- Virginia Nowell, from a 1940 newspaper
- Born: Virginia Genevieve Newsom March 7, 1892 Wake County, North Carolina, U.S.
- Died: January 18, 1960 (age 67) Durham, North Carolina, U.S.
- Occupations: Event promoter, publicist, real estate developer
- Known for: Founder of the Green Guards of America (1939)

= Virginia Nowell =

American publicist

Virginia Genevieve Newsom Nowell (March 7, 1892 – January 18, 1960) was an American clubwoman, real estate developer, and publicist. After a series of legal and financial entanglements in North Carolina, she was founder and executive of the Green Guards of America, a short-lived national scheme to train women for emergency civil defense service before World War II.

== Early life ==
Virginia Newsom was born in Wake County, North Carolina, the daughter of Walter Raleigh Newsom and Margaret A. Starke Newsom.

==Career ==
Nowell was a restaurant owner, concert manager, and event promoter, based in Raleigh, North Carolina. In 1922 and 1923, she and her brothers bought at least sixty lots to develop in the residential Mordecai neighborhood of Raleigh. In 1926 she claimed to be "the largest builder of dwelling houses" in Raleigh, and was involved in complicated lawsuits involving bank foreclosures. In 1932 she tried to develop land for a "new Negro cemetery" in Raleigh, and she won workman's compensation for a back injury she sustained while working as a policewoman at the North Carolina State Fair. She was briefly jailed in 1933 when she failed to pay a large restaurant bill in Greenville. In 1937, she acted as literary agent for Thomas Dixon's anti-NAACP, pro-lynching novel The Flaming Sword, intended as sequel to The Clansman.

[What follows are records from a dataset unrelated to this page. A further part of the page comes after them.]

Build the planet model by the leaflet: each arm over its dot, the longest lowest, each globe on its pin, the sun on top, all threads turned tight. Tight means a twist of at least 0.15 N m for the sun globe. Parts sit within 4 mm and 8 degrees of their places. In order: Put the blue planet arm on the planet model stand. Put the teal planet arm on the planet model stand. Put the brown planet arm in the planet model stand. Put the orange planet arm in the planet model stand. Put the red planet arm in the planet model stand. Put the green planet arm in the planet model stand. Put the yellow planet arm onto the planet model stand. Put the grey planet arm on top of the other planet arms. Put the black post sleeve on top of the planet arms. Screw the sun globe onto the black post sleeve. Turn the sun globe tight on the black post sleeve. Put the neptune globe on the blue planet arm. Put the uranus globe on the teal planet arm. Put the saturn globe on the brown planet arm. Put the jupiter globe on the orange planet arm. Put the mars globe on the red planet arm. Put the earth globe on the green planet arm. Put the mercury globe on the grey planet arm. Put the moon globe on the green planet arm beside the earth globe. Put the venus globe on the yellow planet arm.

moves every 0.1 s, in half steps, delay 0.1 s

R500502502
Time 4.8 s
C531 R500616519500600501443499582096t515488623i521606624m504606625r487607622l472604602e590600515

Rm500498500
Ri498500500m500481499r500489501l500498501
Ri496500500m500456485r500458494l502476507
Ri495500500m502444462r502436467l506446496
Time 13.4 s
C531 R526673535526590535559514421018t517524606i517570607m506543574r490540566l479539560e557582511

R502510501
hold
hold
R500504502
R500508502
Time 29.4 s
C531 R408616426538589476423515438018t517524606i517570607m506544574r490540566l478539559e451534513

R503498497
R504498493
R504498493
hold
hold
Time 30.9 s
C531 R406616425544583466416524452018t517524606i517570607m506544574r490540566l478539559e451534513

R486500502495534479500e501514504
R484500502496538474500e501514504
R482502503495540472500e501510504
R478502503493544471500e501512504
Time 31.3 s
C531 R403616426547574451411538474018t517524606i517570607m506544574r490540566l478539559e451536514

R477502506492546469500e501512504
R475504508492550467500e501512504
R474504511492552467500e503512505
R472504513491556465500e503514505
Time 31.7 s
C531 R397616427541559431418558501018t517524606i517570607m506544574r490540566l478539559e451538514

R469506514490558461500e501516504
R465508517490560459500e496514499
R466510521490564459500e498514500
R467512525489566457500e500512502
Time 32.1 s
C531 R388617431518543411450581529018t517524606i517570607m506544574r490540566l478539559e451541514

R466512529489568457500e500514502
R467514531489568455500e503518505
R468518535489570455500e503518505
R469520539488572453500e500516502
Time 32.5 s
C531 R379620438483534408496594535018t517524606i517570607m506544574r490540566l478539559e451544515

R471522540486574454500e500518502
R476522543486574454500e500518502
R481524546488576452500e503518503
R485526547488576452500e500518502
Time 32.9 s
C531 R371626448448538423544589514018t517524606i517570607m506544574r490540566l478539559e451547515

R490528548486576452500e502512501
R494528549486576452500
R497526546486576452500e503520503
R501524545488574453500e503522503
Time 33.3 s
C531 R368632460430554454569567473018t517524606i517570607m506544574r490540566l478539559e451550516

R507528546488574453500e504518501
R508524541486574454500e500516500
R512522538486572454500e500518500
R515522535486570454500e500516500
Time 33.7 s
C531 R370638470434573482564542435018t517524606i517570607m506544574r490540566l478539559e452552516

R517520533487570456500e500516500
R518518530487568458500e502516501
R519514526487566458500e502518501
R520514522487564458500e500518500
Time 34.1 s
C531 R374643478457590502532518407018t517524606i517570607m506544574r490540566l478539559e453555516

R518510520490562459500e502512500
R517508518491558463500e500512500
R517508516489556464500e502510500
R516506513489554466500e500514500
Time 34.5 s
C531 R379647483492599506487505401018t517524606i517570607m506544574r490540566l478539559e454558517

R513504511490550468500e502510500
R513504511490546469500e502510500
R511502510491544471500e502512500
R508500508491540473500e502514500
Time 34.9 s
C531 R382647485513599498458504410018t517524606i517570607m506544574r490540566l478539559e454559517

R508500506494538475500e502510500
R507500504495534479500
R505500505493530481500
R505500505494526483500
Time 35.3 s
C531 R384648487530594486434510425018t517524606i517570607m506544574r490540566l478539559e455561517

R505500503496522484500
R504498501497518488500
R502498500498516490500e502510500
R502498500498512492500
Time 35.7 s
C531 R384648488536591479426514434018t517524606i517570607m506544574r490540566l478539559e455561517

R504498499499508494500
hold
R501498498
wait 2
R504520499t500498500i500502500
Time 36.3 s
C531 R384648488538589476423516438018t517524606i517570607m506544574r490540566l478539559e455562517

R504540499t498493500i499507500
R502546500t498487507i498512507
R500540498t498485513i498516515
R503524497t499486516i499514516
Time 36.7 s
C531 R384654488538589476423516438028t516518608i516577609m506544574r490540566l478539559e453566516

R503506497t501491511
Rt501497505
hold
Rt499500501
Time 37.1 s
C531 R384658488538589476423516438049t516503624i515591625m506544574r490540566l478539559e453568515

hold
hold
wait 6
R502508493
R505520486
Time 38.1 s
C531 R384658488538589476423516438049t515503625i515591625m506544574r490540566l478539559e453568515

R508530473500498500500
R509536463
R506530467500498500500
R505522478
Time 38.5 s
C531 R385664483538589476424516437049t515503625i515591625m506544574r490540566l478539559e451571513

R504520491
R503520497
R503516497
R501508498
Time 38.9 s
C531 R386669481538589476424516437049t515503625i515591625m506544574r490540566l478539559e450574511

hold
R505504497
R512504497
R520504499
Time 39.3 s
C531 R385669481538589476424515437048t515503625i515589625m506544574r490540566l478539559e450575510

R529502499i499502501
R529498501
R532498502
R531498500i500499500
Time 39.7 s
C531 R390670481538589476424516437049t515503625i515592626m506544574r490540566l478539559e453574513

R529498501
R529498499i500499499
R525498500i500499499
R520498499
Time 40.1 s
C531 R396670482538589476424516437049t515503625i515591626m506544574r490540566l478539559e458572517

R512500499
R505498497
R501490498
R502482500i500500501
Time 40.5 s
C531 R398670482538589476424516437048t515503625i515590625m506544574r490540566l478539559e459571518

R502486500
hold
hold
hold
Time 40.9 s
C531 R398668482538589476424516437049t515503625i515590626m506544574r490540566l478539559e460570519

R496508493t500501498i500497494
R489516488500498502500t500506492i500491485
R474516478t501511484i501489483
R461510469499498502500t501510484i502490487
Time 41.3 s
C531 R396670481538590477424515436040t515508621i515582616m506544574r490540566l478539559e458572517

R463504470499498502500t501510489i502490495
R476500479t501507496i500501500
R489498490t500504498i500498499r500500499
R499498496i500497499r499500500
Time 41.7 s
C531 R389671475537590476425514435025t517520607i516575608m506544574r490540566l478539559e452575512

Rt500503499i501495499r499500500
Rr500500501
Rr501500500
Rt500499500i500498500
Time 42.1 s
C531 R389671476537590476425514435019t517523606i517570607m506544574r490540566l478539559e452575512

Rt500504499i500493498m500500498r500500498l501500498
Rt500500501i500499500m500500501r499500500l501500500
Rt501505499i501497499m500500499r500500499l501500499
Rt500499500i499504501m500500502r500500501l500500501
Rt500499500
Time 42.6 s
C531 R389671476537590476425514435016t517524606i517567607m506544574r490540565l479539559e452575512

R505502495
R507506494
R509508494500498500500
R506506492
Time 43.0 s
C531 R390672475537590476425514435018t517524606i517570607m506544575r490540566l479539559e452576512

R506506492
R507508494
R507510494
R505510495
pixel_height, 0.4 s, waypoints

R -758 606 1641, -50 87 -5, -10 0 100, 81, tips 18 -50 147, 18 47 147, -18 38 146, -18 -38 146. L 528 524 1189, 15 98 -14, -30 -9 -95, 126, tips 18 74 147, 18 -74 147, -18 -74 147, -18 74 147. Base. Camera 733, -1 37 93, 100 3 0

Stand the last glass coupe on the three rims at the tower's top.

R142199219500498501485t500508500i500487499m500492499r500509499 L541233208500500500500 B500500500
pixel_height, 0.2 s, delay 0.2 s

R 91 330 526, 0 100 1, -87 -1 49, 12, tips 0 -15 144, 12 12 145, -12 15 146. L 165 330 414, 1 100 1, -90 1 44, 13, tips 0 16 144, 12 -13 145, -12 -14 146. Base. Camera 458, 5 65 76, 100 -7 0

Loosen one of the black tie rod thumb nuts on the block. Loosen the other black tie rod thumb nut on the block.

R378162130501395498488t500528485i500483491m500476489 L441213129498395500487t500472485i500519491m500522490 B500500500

==The Green Guards of America==
Nowell founded the Green Guards of America in 1939, with the stated goal of engaging American women for war preparedness with training, guns, uniforms, medals, and other military trappings. She called herself "the first woman general in the U.S.", and recruited directors for units in several states, including violinist Lily Nyeboe for New York. A contingent of Green Guards paraded at the 1939 World's Fair in New York City. Major magazines including Time and Mademoiselle covered the Green Guards and Nowell with some fascination. Soon, however, Nowell was questioned by authorities, and accused of mismanagement, exaggerating the membership numbers, and profiting from the effort. She started selling "Liberty by Mail", a 65-page training manual for aspiring Green Guards, in 1941.

==Personal life and legacy==
Virginia Newsom married and divorced Henry H. Nowell. She raised two sons, James and Robert, who both fought in World War II; another son, Henry Jr., died in infancy. She lived in Raleigh after the war, and worked to establish an alcohol rehabilitation facility in Raleigh. She also returned to her habit of frequent lawsuits, and was suing "11 doctors, two insurance companies", a hospital, a newspaper and its editor, and two lawyers when she died from a heart attack in 1960, at the age of 67, in a courtroom in Durham, North Carolina. One of the properties she developed in Raleigh, the Mordecai Whitehall house, holds Raleigh Historic Landmark designation.